MAIS, cet accord de principe doit être assorti d’un vaste programme de sensibilisation, de
prévention de l’exploitation sexuelle et de lutte contre la prostitution au sens large et plus
particulièrement, la prostitution de rue en :
• soutenant les associations de terrain via notamment l’octroi de subsides, mise à
disposition de locaux,…
• en luttant, plus efficacement, contre les problèmes annexes comme la toxicomanie,
principal but à l’activité prostitutionnelle de rue. Sans revenir sur le projet TADAM, il
convient de lutter contre les toxicomanes profonds, l’une des priorités affirmée par
le MR. Lutter contre la toxicomanie, c’est lutter contre la prostitution de rue vu
l’interdépendance des deux problématiques.

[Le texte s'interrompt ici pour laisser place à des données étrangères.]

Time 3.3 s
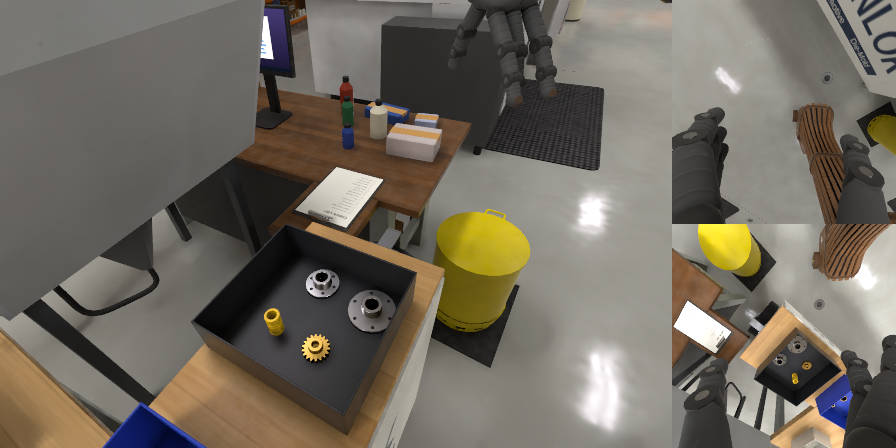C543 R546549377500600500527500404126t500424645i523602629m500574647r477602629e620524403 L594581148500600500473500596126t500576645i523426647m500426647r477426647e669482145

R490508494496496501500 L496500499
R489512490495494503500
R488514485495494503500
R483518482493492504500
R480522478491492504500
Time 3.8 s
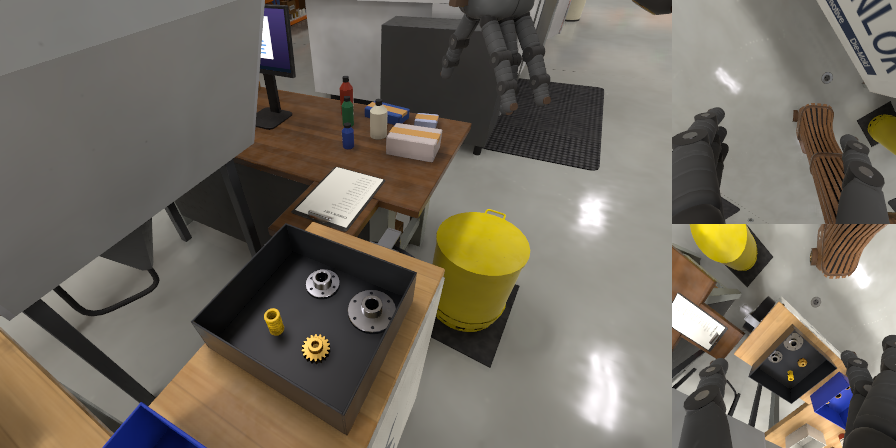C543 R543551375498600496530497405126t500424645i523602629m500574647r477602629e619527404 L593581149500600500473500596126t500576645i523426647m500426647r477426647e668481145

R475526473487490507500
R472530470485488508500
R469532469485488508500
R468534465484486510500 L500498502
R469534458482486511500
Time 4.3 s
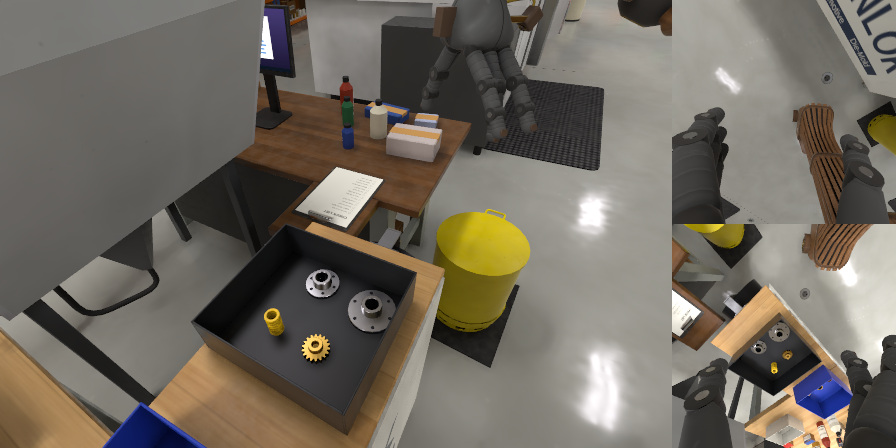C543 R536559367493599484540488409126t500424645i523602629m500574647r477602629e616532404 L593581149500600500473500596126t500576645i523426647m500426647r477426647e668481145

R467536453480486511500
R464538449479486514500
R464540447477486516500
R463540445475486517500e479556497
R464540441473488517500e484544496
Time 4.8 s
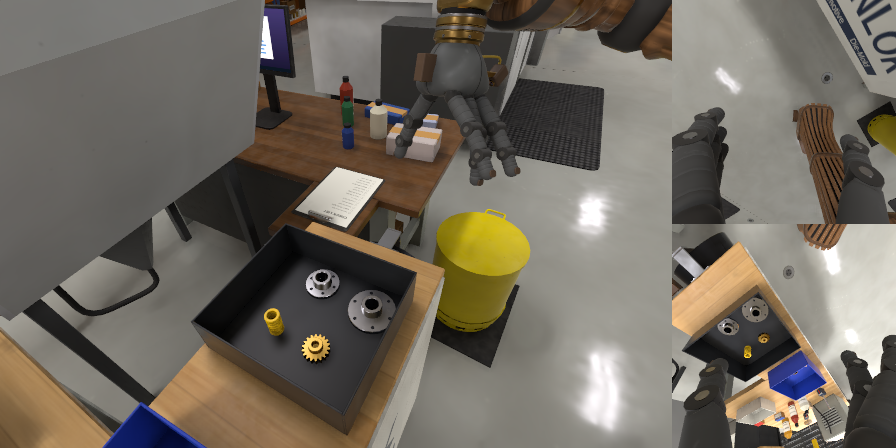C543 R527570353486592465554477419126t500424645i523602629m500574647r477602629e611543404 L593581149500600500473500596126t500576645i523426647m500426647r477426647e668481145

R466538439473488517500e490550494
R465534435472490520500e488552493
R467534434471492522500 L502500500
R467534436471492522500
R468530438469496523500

• en prévoyant des relais sanitaires et l’accès aux services de santé et social:
pourquoi, à l’instar de l’Association française « Les Amis du bus des femmes », ne
pas créer un relais entre le trottoir et les services médicaux, sociaux et
administratifs sous forme d’un bus qui assurerait des permanences mobiles diurnes
et nocturnes avec à son bord du personnel médical et des éducateurs ? Cela
permettrait de donner aux personnes prostituées non seulement une politique de
prévention mais également, les aider dans leurs démarches administratives et
sociales et éventuellement dans leurs démarches de recherche d’emploi et de
logement pour celles qui décident d’arrêter la prostitution.
• en répondant aux besoins de personnes prostituées migrantes en développant,
comme c’est le cas en Suisse, un programme d’intervention avec des médiateurs
culturels ;
• en développant un réseau de travail de façon local, national voire international sur
la thématique prostitution via le prisme de l’accès et la promotion à la santé, du
sida et maladies sexuellement transmissibles, de la migration,…
8. Afin de lutter contre la prostitution, le Mouvement Réformateur désire également
qu’un plan d’actions soit mis en place sur les thématiques suivantes :
l’élaboration d’un plan concret, et financièrement doté, de réinsertion et
d’accompagnement pour les personnes prostituées qui veulent en sortir ;
l’organisation de campagnes de sensibilisation sur la prostitution et les problèmes
annexes comme l’industrie du sexe, la toxicomanie, la violence, l’itinérance et les
maladies transmissibles sexuellement, via les médias et l’éducation nationale,
auprès de la population avec des publics cibles : les jeunes, les clients (au lieu de
les punir pénalement comme en Suède, privilégier la reconnaissance du phénomène
de la prostitution et ses moyens de l’éradiquer )…
Le MR s’est, par ailleurs, étonné, dans le cadre du Budget 2011, de l’absence de trace du
projet de l’Eros Center alors qu’il doit être annoncé dans les prochaines semaines tout
comme le MR s’étonne de l’absence d’une appréhension globale de l’activité
prostitutionnelle.
Le MR attend une prise de position claire, et non dissonante, de la majorité et entend que
ses réflexions puissent être associées au débat qui s’en suivra.